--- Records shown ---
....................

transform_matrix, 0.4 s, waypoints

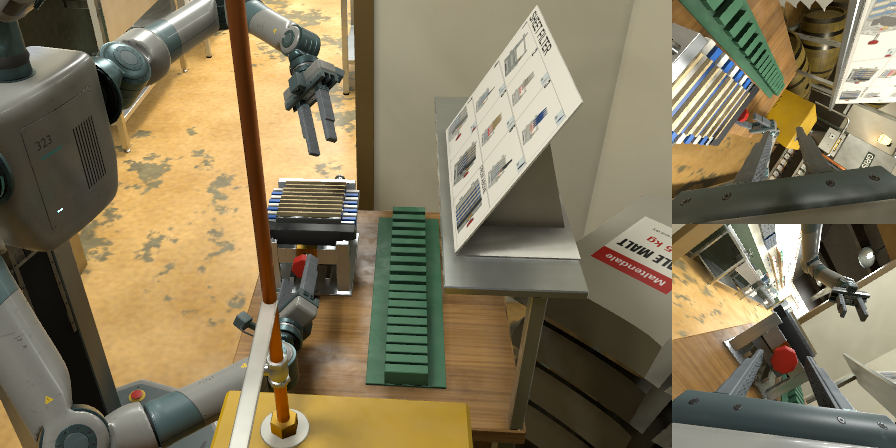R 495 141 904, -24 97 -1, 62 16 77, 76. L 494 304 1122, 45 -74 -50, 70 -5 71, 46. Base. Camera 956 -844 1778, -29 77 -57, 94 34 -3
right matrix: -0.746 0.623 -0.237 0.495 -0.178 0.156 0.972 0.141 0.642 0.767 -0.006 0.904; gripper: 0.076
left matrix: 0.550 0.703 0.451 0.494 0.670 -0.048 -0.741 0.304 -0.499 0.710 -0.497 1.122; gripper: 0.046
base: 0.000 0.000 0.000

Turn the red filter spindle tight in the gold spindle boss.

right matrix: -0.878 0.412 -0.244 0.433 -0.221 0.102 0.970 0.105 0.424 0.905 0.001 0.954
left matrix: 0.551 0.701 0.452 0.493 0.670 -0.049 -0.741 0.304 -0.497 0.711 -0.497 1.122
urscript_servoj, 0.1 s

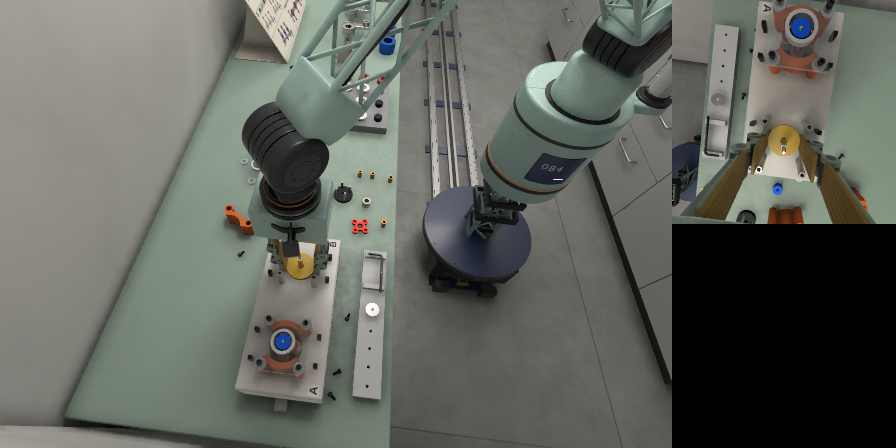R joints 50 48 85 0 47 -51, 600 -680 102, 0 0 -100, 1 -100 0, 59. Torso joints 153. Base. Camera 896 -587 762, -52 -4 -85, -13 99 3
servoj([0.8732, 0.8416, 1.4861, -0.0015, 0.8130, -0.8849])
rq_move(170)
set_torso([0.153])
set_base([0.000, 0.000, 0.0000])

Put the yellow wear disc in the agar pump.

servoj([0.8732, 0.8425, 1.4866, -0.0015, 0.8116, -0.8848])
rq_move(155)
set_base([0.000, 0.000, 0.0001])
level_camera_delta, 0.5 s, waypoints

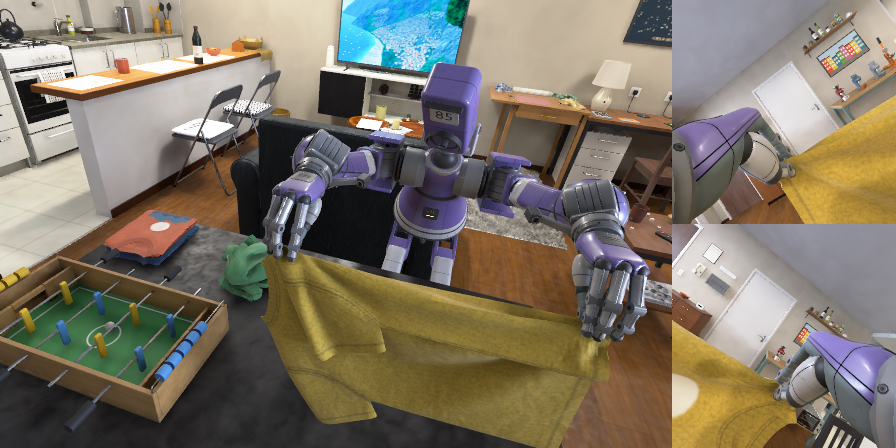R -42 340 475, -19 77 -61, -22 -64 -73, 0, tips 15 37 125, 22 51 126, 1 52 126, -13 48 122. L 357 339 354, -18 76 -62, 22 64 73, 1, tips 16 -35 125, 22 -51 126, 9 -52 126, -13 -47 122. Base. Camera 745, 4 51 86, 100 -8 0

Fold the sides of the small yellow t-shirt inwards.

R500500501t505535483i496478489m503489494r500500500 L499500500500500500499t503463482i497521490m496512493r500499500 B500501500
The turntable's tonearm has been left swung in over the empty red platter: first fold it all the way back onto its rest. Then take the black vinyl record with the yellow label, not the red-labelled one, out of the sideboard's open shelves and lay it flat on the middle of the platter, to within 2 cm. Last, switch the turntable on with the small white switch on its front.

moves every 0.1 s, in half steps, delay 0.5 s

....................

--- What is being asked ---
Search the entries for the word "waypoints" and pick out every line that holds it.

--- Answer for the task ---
transform_matrix, 0.4 s, waypoints
level_camera_delta, 0.5 s, waypoints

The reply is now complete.